Candidates for v1.1+ on community demand: audit-tamper detector
(catches attempts to disable auditd / journald), proc-hide detector
(rootkit PID-hiding via /proc enumeration mismatch), mount-anomaly
detector (privileged container mounts).
Day-to-day prioritisation lives on the GitHub issues page - file one if a missing detector is blocking your use case.
What kernelradar actually does to your system, in one paragraph:
It loads 12 BPF programs into the kernel via the standard bpf() syscall
under CAP_BPF + CAP_PERFMON (no need for full root on kernels ≥5.8).
Eight of those are read-only tracepoint observers.
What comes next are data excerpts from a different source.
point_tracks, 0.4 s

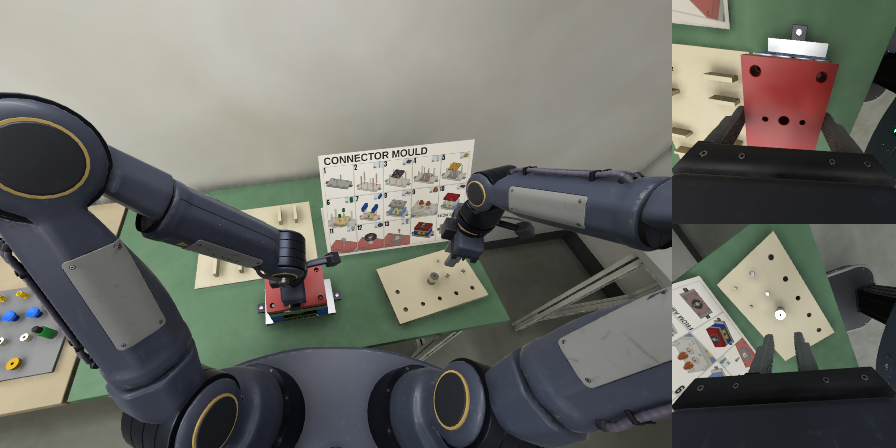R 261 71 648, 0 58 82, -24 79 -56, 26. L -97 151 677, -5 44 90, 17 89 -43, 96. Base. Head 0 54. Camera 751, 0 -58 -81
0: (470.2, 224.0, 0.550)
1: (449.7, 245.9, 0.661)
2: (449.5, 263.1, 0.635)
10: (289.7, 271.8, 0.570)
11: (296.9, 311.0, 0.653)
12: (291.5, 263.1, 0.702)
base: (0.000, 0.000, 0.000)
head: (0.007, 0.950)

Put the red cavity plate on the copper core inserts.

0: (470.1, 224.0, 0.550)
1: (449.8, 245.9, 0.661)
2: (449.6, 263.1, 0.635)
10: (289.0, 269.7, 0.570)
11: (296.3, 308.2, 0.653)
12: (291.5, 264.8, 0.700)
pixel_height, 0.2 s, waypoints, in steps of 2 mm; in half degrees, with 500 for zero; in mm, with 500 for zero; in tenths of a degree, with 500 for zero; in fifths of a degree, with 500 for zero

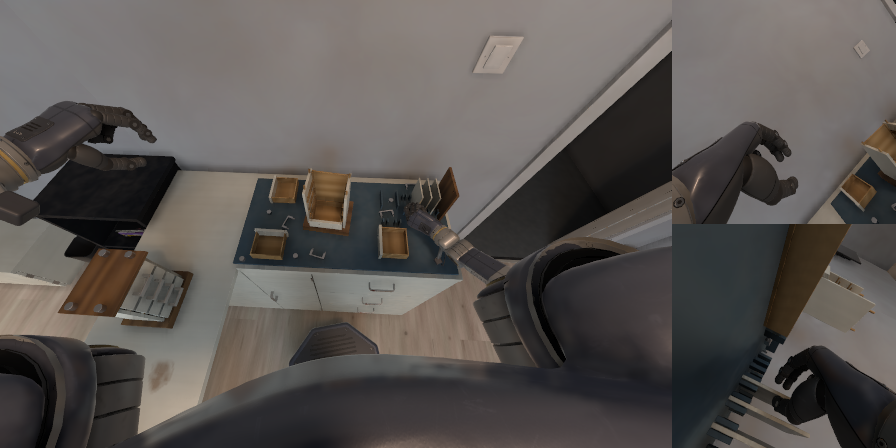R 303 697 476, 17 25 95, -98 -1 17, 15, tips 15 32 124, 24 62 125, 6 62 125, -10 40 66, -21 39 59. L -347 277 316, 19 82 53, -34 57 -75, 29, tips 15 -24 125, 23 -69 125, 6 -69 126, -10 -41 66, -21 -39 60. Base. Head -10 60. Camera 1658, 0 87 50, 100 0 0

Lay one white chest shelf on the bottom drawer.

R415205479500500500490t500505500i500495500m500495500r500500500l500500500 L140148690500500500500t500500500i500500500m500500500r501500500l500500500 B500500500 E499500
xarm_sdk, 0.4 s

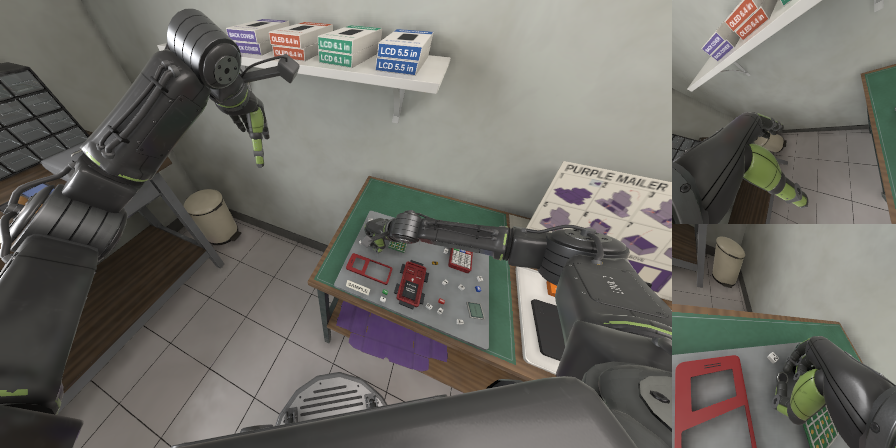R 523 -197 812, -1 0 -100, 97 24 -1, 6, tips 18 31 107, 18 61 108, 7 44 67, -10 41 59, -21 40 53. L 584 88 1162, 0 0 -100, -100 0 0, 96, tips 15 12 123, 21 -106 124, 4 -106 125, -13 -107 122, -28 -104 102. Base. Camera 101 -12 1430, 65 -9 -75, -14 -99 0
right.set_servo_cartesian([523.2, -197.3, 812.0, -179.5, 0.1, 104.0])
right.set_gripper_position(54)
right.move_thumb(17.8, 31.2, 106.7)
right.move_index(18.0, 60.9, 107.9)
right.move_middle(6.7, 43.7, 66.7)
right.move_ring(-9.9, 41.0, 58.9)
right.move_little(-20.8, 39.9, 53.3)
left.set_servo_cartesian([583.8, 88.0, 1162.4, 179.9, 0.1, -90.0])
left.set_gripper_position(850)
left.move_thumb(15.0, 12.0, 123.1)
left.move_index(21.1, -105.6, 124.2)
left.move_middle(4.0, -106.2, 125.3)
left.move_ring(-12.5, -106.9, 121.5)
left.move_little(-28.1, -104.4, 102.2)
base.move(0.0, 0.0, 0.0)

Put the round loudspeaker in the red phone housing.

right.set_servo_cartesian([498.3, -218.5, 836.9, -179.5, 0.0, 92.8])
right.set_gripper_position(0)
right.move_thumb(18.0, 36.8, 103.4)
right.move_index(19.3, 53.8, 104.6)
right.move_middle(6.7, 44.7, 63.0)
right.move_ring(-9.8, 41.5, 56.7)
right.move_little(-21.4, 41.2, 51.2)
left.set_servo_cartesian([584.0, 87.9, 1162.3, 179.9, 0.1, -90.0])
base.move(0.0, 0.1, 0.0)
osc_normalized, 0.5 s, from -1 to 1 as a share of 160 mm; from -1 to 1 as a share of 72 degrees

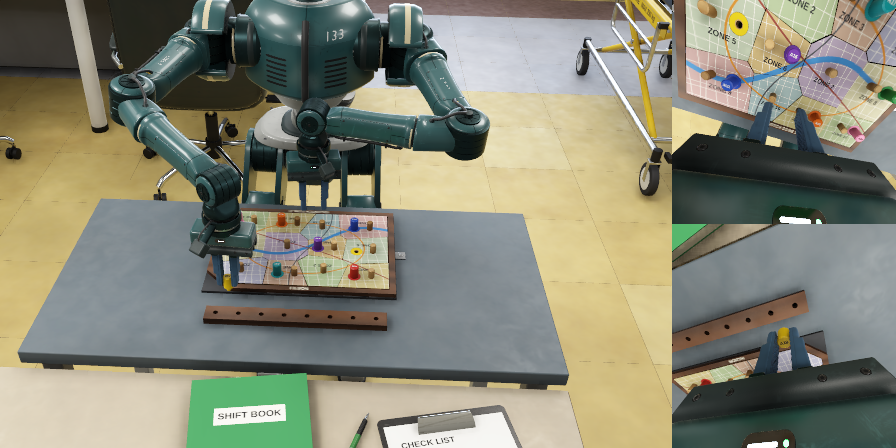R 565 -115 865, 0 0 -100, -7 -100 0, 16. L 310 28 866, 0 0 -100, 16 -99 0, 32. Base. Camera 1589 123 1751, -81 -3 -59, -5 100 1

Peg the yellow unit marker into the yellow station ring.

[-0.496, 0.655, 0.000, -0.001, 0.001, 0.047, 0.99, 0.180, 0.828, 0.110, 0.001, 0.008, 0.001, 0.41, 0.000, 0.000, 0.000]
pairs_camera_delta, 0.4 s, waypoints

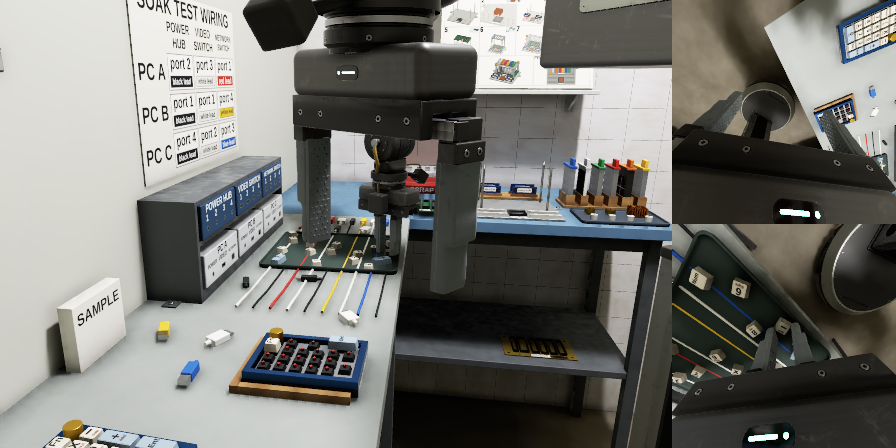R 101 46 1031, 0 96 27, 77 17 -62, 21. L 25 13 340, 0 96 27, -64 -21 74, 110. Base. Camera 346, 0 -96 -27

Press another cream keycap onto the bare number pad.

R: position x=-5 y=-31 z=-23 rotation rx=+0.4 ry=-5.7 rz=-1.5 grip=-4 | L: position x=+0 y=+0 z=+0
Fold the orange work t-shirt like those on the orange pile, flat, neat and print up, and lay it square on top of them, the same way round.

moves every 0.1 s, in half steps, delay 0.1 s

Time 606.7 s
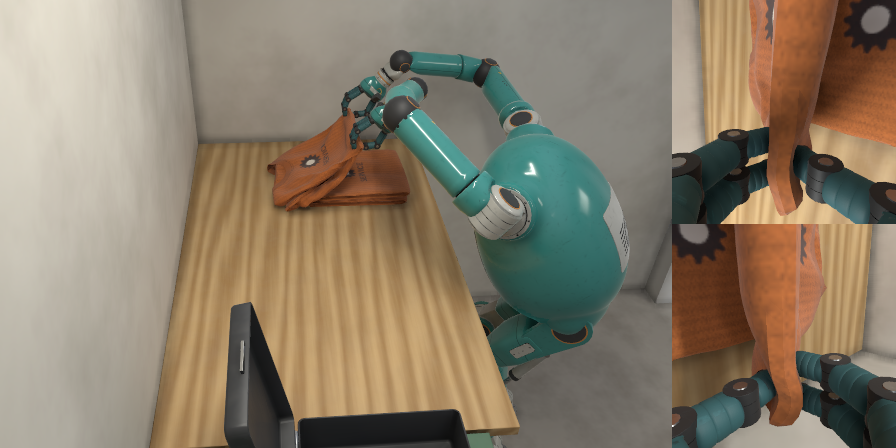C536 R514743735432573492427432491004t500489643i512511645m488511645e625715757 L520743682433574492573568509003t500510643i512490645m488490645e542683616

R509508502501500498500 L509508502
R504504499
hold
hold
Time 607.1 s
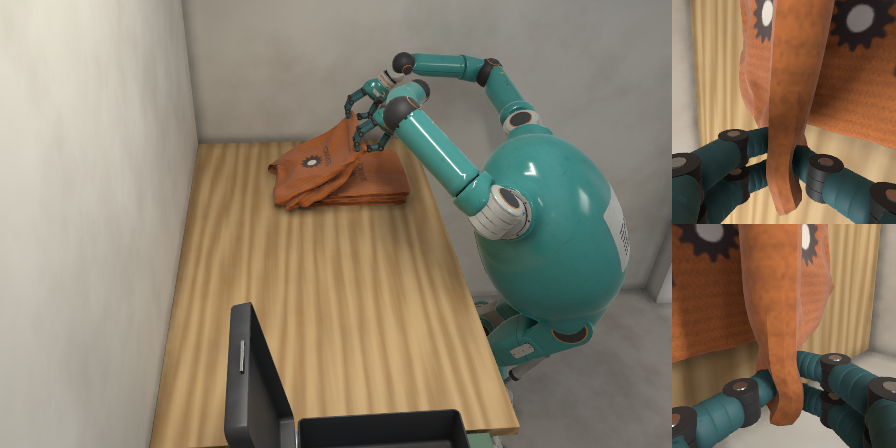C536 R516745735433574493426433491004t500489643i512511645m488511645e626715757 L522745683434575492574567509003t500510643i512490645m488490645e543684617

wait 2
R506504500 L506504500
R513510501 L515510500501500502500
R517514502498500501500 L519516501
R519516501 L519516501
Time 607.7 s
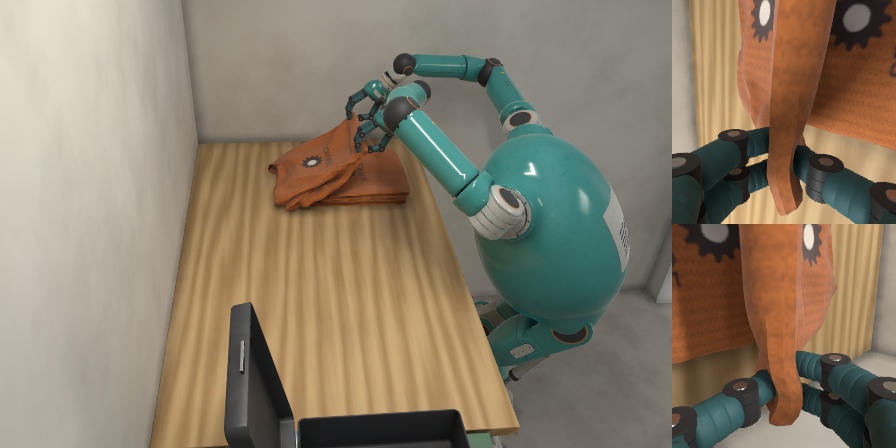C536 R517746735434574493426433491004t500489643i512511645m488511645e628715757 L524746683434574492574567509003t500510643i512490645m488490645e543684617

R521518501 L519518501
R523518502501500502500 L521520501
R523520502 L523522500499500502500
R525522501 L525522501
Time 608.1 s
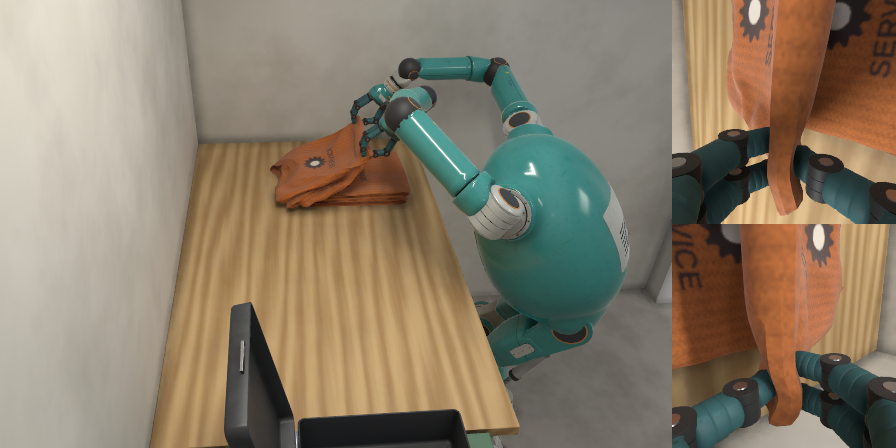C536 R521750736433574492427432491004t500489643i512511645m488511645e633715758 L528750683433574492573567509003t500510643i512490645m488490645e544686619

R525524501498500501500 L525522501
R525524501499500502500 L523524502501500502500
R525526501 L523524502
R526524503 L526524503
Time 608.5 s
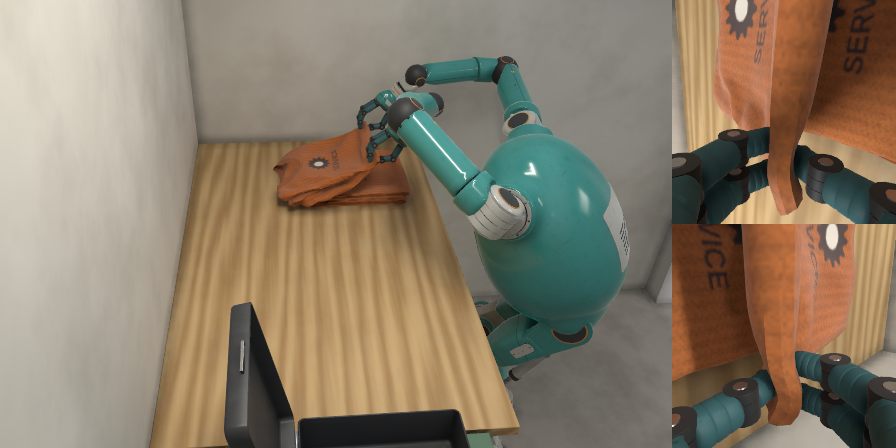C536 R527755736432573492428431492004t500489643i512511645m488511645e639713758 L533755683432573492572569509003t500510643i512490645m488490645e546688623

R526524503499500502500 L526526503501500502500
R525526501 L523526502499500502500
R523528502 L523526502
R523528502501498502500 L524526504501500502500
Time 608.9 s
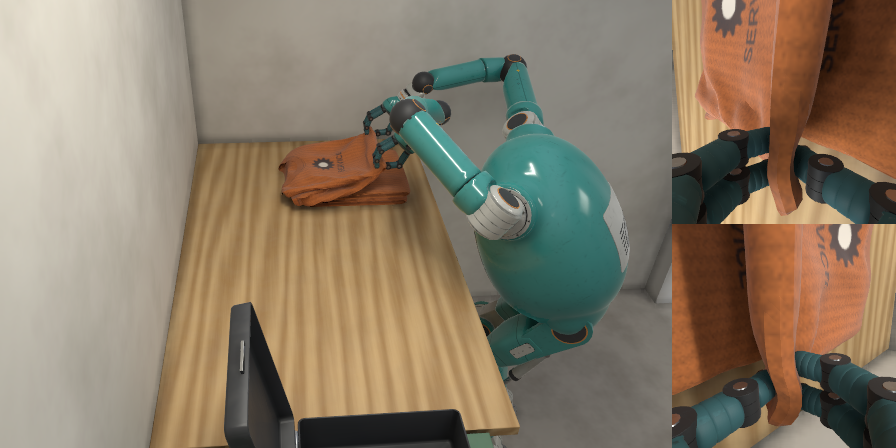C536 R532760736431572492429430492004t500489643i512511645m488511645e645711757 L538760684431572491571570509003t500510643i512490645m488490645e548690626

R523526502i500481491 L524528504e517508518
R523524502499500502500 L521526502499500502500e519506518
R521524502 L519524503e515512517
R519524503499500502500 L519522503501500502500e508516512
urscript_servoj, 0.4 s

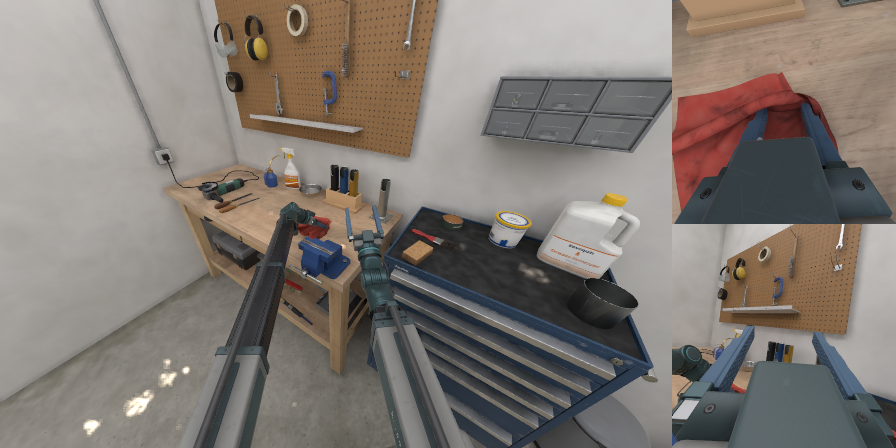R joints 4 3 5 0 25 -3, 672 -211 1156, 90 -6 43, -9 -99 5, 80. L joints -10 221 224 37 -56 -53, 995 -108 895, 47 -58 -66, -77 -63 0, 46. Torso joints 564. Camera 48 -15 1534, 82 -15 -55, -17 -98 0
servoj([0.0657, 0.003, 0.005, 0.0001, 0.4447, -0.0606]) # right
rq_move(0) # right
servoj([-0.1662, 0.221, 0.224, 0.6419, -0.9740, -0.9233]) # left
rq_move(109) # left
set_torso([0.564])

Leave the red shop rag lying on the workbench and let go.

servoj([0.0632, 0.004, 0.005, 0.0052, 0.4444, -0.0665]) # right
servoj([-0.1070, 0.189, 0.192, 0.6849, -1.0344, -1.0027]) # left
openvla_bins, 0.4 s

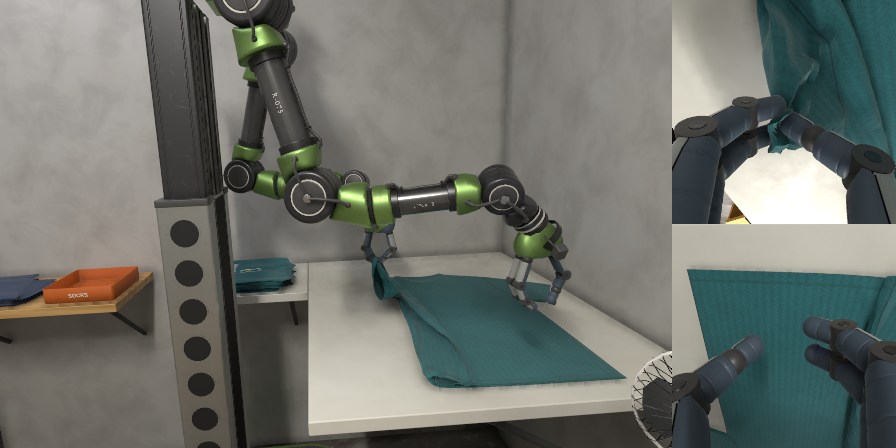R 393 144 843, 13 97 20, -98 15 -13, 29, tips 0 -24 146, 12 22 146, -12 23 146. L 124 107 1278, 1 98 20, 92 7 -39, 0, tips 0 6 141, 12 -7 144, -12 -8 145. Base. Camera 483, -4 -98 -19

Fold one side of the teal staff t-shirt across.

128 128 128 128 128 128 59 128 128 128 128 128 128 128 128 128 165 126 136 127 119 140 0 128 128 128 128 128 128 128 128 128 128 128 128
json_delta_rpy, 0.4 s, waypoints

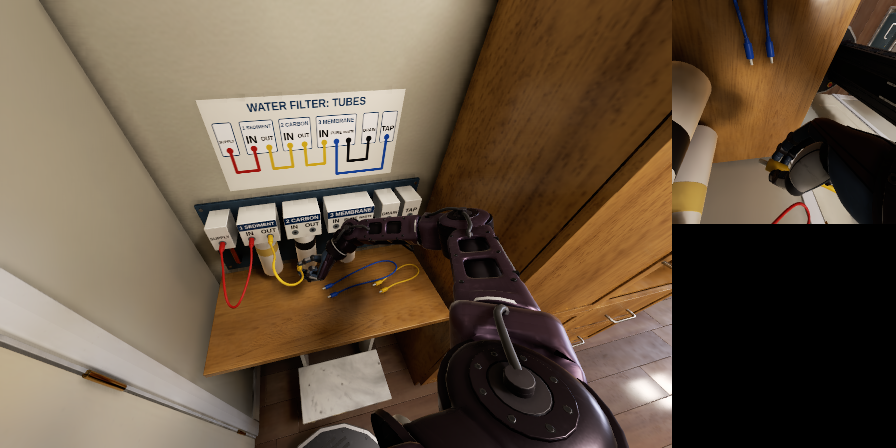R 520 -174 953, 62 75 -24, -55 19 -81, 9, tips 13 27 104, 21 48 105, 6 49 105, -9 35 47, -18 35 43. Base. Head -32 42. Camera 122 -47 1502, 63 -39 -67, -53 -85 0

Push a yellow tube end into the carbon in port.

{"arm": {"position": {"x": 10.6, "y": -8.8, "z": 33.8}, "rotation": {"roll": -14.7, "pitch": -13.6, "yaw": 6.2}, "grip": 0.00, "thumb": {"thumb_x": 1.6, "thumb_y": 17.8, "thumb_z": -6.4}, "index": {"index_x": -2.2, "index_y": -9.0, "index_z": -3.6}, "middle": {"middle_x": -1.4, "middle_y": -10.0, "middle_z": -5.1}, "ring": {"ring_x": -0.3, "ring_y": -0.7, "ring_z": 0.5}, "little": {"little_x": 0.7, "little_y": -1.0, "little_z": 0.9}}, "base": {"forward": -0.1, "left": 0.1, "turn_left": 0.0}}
Three are LSM hooks for
optional enforcement and self-protection - off by default. One is a
shared statistics map. When the daemon exits - including on SIGKILL,
panic, or OOM - every BPF program detaches automatically (Aya's Drop
impl). There are no kernel modules, no /proc/sys modifications, no
sysctl tweaks, no persistent on-disk state outside /var/lib/kernelradar/.
Network egress is opt-in (webhook / Prometheus only when explicitly
enabled). Default behaviour is "watch and report" - kernelradar does
not kill processes or block syscalls unless you explicitly enable the
LSM enforcement mode.
For the threat model, in-scope vs out-of-scope attackers, and what an
attacker with root can and cannot do to this tool, see
docs/threat-model.md and
docs/hardening.md.
Reporting vulnerabilities: see SECURITY.md.
GPL-2.0-only - see LICENSE for the verbatim text.
The BPF programs require GPL because they call kernel BPF helpers that are
GPL-only; the userspace Rust code is GPL-2.0-only by symmetry. Practical
consequence: you can use kernelradar for any purpose, including
commercial deployments, but if you fork it and ship a derivative work, the
derivative must also be GPL-2.0-only and its source must be available. No
closed-source proprietary forks.
Issue and pull-request templates are in
.github/; see
CONTRIBUTING.md for the workflow.
Until then: open an issue describing what you'd like to change, and we'll figure it out from there.